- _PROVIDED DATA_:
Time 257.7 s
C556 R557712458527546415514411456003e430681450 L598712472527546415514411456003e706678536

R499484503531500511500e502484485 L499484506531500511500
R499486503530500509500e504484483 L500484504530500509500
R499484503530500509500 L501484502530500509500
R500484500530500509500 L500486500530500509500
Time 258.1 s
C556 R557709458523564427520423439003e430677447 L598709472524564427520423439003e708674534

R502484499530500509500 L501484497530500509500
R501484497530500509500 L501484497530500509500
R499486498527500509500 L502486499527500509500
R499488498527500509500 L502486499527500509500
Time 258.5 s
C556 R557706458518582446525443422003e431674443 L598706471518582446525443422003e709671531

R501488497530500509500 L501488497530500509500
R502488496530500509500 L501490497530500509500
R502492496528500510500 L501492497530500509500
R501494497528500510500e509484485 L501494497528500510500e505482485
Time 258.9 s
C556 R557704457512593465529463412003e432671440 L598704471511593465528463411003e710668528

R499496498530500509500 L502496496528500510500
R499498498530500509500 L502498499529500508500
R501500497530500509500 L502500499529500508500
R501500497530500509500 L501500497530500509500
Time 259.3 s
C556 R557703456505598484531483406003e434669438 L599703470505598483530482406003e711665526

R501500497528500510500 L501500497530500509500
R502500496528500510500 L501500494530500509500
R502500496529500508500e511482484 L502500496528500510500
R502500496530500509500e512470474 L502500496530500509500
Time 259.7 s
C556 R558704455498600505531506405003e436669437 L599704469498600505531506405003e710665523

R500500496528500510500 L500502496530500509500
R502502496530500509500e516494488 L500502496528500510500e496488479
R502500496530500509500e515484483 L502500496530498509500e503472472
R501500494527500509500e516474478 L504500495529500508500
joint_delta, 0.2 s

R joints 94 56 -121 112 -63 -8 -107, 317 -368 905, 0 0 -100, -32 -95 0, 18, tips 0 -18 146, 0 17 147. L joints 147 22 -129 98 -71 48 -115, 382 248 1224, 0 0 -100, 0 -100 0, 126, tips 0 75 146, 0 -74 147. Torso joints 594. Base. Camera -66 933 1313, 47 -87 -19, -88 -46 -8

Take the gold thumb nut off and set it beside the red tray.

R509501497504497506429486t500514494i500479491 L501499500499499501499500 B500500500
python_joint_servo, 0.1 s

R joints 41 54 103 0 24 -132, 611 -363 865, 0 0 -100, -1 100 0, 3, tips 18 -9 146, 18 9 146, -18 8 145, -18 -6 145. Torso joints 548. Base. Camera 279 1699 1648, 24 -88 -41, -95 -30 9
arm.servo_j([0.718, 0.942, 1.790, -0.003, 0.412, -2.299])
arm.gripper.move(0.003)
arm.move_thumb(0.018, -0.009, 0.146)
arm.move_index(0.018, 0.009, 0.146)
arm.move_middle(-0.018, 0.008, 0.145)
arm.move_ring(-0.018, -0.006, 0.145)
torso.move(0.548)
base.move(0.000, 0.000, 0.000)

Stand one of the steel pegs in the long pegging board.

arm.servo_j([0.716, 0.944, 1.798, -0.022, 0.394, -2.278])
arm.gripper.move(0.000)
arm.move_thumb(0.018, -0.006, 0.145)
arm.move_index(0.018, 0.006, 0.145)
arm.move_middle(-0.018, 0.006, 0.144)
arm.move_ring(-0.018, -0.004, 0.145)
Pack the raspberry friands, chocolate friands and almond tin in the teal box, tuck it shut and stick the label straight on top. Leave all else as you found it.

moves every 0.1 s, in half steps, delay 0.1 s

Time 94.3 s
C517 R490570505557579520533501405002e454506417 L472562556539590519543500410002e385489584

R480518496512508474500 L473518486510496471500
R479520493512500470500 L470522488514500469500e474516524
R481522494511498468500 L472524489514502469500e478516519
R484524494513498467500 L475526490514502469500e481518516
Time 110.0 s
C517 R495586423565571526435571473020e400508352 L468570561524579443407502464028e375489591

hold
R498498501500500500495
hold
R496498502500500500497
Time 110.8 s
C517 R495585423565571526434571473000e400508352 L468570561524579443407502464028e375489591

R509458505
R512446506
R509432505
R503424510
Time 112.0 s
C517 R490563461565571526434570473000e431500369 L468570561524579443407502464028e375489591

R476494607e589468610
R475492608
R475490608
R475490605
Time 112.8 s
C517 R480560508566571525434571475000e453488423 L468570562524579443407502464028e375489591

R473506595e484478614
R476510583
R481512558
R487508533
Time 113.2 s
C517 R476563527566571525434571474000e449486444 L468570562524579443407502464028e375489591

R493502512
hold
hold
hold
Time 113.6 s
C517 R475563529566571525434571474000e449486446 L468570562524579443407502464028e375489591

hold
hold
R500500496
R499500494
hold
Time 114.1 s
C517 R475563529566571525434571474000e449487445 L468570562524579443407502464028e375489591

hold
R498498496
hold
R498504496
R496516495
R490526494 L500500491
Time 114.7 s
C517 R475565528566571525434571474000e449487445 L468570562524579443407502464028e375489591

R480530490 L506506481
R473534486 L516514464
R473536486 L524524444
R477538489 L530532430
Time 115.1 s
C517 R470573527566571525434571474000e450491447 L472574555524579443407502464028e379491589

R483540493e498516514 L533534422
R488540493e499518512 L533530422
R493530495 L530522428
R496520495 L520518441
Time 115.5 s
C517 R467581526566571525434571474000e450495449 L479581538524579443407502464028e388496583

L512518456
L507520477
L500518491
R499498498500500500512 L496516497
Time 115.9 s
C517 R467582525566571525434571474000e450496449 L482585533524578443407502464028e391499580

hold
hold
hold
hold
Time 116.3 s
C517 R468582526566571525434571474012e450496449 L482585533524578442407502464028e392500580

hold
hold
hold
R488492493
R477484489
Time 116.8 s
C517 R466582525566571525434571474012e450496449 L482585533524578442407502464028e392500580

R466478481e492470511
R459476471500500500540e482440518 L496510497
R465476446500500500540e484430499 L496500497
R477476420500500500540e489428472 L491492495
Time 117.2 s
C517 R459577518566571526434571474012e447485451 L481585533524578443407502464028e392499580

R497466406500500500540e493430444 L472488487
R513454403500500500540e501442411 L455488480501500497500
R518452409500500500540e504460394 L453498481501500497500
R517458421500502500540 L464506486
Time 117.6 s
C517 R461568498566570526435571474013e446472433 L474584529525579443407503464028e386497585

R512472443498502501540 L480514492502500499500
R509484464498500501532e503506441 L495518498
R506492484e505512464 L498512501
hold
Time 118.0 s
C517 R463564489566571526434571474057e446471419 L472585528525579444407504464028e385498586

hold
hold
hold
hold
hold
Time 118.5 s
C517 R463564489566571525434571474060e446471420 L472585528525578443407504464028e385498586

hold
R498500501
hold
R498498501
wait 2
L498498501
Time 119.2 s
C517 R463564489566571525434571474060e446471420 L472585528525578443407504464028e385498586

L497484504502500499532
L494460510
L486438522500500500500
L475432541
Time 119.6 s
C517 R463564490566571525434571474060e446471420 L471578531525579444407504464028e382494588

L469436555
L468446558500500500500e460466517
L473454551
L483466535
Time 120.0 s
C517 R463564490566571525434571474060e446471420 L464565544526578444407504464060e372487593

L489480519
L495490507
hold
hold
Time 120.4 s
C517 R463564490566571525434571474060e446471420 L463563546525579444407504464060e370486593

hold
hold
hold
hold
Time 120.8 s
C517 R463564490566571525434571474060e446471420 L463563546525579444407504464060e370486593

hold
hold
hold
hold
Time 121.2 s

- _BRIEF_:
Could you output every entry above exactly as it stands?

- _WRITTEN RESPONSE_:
Time 257.7 s
C556 R557712458527546415514411456003e430681450 L598712472527546415514411456003e706678536

R499484503531500511500e502484485 L499484506531500511500
R499486503530500509500e504484483 L500484504530500509500
R499484503530500509500 L501484502530500509500
R500484500530500509500 L500486500530500509500
Time 258.1 s
C556 R557709458523564427520423439003e430677447 L598709472524564427520423439003e708674534

R502484499530500509500 L501484497530500509500
R501484497530500509500 L501484497530500509500
R499486498527500509500 L502486499527500509500
R499488498527500509500 L502486499527500509500
Time 258.5 s
C556 R557706458518582446525443422003e431674443 L598706471518582446525443422003e709671531

R501488497530500509500 L501488497530500509500
R502488496530500509500 L501490497530500509500
R502492496528500510500 L501492497530500509500
R501494497528500510500e509484485 L501494497528500510500e505482485
Time 258.9 s
C556 R557704457512593465529463412003e432671440 L598704471511593465528463411003e710668528

R499496498530500509500 L502496496528500510500
R499498498530500509500 L502498499529500508500
R501500497530500509500 L502500499529500508500
R501500497530500509500 L501500497530500509500
Time 259.3 s
C556 R557703456505598484531483406003e434669438 L599703470505598483530482406003e711665526

R501500497528500510500 L501500497530500509500
R502500496528500510500 L501500494530500509500
R502500496529500508500e511482484 L502500496528500510500
R502500496530500509500e512470474 L502500496530500509500
Time 259.7 s
C556 R558704455498600505531506405003e436669437 L599704469498600505531506405003e710665523

R500500496528500510500 L500502496530500509500
R502502496530500509500e516494488 L500502496528500510500e496488479
R502500496530500509500e515484483 L502500496530498509500e503472472
R501500494527500509500e516474478 L504500495529500508500
joint_delta, 0.2 s

R joints 94 56 -121 112 -63 -8 -107, 317 -368 905, 0 0 -100, -32 -95 0, 18, tips 0 -18 146, 0 17 147. L joints 147 22 -129 98 -71 48 -115, 382 248 1224, 0 0 -100, 0 -100 0, 126, tips 0 75 146, 0 -74 147. Torso joints 594. Base. Camera -66 933 1313, 47 -87 -19, -88 -46 -8

Take the gold thumb nut off and set it beside the red tray.

R509501497504497506429486t500514494i500479491 L501499500499499501499500 B500500500
python_joint_servo, 0.1 s

R joints 41 54 103 0 24 -132, 611 -363 865, 0 0 -100, -1 100 0, 3, tips 18 -9 146, 18 9 146, -18 8 145, -18 -6 145. Torso joints 548. Base. Camera 279 1699 1648, 24 -88 -41, -95 -30 9
arm.servo_j([0.718, 0.942, 1.790, -0.003, 0.412, -2.299])
arm.gripper.move(0.003)
arm.move_thumb(0.018, -0.009, 0.146)
arm.move_index(0.018, 0.009, 0.146)
arm.move_middle(-0.018, 0.008, 0.145)
arm.move_ring(-0.018, -0.006, 0.145)
torso.move(0.548)
base.move(0.000, 0.000, 0.000)

Stand one of the steel pegs in the long pegging board.

arm.servo_j([0.716, 0.944, 1.798, -0.022, 0.394, -2.278])
arm.gripper.move(0.000)
arm.move_thumb(0.018, -0.006, 0.145)
arm.move_index(0.018, 0.006, 0.145)
arm.move_middle(-0.018, 0.006, 0.144)
arm.move_ring(-0.018, -0.004, 0.145)
Pack the raspberry friands, chocolate friands and almond tin in the teal box, tuck it shut and stick the label straight on top. Leave all else as you found it.

moves every 0.1 s, in half steps, delay 0.1 s

Time 94.3 s
C517 R490570505557579520533501405002e454506417 L472562556539590519543500410002e385489584

R480518496512508474500 L473518486510496471500
R479520493512500470500 L470522488514500469500e474516524
R481522494511498468500 L472524489514502469500e478516519
R484524494513498467500 L475526490514502469500e481518516
Time 110.0 s
C517 R495586423565571526435571473020e400508352 L468570561524579443407502464028e375489591

hold
R498498501500500500495
hold
R496498502500500500497
Time 110.8 s
C517 R495585423565571526434571473000e400508352 L468570561524579443407502464028e375489591

R509458505
R512446506
R509432505
R503424510
Time 112.0 s
C517 R490563461565571526434570473000e431500369 L468570561524579443407502464028e375489591

R476494607e589468610
R475492608
R475490608
R475490605
Time 112.8 s
C517 R480560508566571525434571475000e453488423 L468570562524579443407502464028e375489591

R473506595e484478614
R476510583
R481512558
R487508533
Time 113.2 s
C517 R476563527566571525434571474000e449486444 L468570562524579443407502464028e375489591

R493502512
hold
hold
hold
Time 113.6 s
C517 R475563529566571525434571474000e449486446 L468570562524579443407502464028e375489591

hold
hold
R500500496
R499500494
hold
Time 114.1 s
C517 R475563529566571525434571474000e449487445 L468570562524579443407502464028e375489591

hold
R498498496
hold
R498504496
R496516495
R490526494 L500500491
Time 114.7 s
C517 R475565528566571525434571474000e449487445 L468570562524579443407502464028e375489591

R480530490 L506506481
R473534486 L516514464
R473536486 L524524444
R477538489 L530532430
Time 115.1 s
C517 R470573527566571525434571474000e450491447 L472574555524579443407502464028e379491589

R483540493e498516514 L533534422
R488540493e499518512 L533530422
R493530495 L530522428
R496520495 L520518441
Time 115.5 s
C517 R467581526566571525434571474000e450495449 L479581538524579443407502464028e388496583

L512518456
L507520477
L500518491
R499498498500500500512 L496516497
Time 115.9 s
C517 R467582525566571525434571474000e450496449 L482585533524578443407502464028e391499580

hold
hold
hold
hold
Time 116.3 s
C517 R468582526566571525434571474012e450496449 L482585533524578442407502464028e392500580

hold
hold
hold
R488492493
R477484489
Time 116.8 s
C517 R466582525566571525434571474012e450496449 L482585533524578442407502464028e392500580

R466478481e492470511
R459476471500500500540e482440518 L496510497
R465476446500500500540e484430499 L496500497
R477476420500500500540e489428472 L491492495
Time 117.2 s
C517 R459577518566571526434571474012e447485451 L481585533524578443407502464028e392499580

R497466406500500500540e493430444 L472488487
R513454403500500500540e501442411 L455488480501500497500
R518452409500500500540e504460394 L453498481501500497500
R517458421500502500540 L464506486
Time 117.6 s
C517 R461568498566570526435571474013e446472433 L474584529525579443407503464028e386497585

R512472443498502501540 L480514492502500499500
R509484464498500501532e503506441 L495518498
R506492484e505512464 L498512501
hold
Time 118.0 s
C517 R463564489566571526434571474057e446471419 L472585528525579444407504464028e385498586

hold
hold
hold
hold
hold
Time 118.5 s
C517 R463564489566571525434571474060e446471420 L472585528525578443407504464028e385498586

hold
R498500501
hold
R498498501
wait 2
L498498501
Time 119.2 s
C517 R463564489566571525434571474060e446471420 L472585528525578443407504464028e385498586

L497484504502500499532
L494460510
L486438522500500500500
L475432541
Time 119.6 s
C517 R463564490566571525434571474060e446471420 L471578531525579444407504464028e382494588

L469436555
L468446558500500500500e460466517
L473454551
L483466535
Time 120.0 s
C517 R463564490566571525434571474060e446471420 L464565544526578444407504464060e372487593

L489480519
L495490507
hold
hold
Time 120.4 s
C517 R463564490566571525434571474060e446471420 L463563546525579444407504464060e370486593

hold
hold
hold
hold
Time 120.8 s
C517 R463564490566571525434571474060e446471420 L463563546525579444407504464060e370486593

hold
hold
hold
hold
Time 121.2 s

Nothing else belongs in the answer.